②
「うわあああああああああ!!!」
「おわっはぁ!?びびったぁ!」
「あ、あれ………陸?」
飛び起きてみれば、そこは公園じゃなくて自分の部屋だった。
よかった、いまのは夢か。俺、生きてるのか……ひとまずパジャマを着た身体のどこにも血が付いていないことを確認し、ほっと息を吐いた。ベッドで寝ていただけなのに、心臓が全力疾走したあとの様に音を立てている。
一方、陸も俺の雄叫びに相当驚いたようだったが、すぐにテーブルの上のコップを手に取ると、ベッドのそばに来た。
「大丈夫かー?いまのは色々と酷かったぞ。ほら、お茶飲みな。」
「ありがと……って、なんで陸がいんの?」
「秋人が風邪で学校休むなんて珍しかったからさ、お見舞い。もう5時半だぜ。」
ああ、そうだった―――昨晩、人生で2回目の最悪な体験をした俺は、夜の公園を転げまわったせいで、家に着いたころには小汚い濡れネズミと化していた。

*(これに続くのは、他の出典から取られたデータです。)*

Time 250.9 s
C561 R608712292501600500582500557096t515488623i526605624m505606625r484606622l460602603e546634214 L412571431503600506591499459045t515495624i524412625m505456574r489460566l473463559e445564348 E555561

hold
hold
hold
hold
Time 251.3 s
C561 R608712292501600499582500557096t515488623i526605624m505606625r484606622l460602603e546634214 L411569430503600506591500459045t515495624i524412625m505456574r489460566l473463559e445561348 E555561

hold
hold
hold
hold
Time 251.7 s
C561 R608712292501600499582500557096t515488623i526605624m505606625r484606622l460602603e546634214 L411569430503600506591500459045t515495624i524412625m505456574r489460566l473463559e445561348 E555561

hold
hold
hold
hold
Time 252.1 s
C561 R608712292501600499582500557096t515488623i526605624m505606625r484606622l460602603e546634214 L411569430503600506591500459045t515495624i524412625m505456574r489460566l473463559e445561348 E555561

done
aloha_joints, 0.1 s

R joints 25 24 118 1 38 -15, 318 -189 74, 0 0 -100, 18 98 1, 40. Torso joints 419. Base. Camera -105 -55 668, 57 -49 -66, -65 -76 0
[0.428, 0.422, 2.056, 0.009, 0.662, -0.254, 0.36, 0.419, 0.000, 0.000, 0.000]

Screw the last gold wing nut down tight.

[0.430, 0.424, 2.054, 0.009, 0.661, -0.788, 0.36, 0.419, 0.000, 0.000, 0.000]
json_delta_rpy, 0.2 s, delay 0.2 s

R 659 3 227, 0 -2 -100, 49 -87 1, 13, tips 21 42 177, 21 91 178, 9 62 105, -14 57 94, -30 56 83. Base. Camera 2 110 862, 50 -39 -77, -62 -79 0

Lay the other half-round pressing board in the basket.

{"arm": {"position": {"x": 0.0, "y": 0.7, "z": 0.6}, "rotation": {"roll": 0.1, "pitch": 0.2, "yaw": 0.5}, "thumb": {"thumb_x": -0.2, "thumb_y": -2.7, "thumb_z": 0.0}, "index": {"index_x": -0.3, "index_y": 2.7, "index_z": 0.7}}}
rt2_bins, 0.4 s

ちょうど看護師の母が夜勤だったので、夜のうちに血の付いたシャツは捨て、シャワーを浴び、無心でコートのボタンを付け直しておいたが、そこから先の記憶がない。次に目を覚ました時には、居間のソファの上だった気がする。熱にうなされている息子を、目を丸くした母が覗き込んでいた。
「…そっか、わざわざ来てくれてありがと。もう結構熱下がったっぽいから大丈夫。」
「ならよかった。おばさんから『帰り道に派手にすっ転んで雪まみれになったらしい』って聞いたけど、どこをどう歩いたらそうなるわけ?」
それは、俺が母を心配させたくない一心でついたウソだが、改めて他人の口から聞くと実にウソ臭い。でも、あの汚れたコートとズボンの言い訳を他に思いつかなかったのだ。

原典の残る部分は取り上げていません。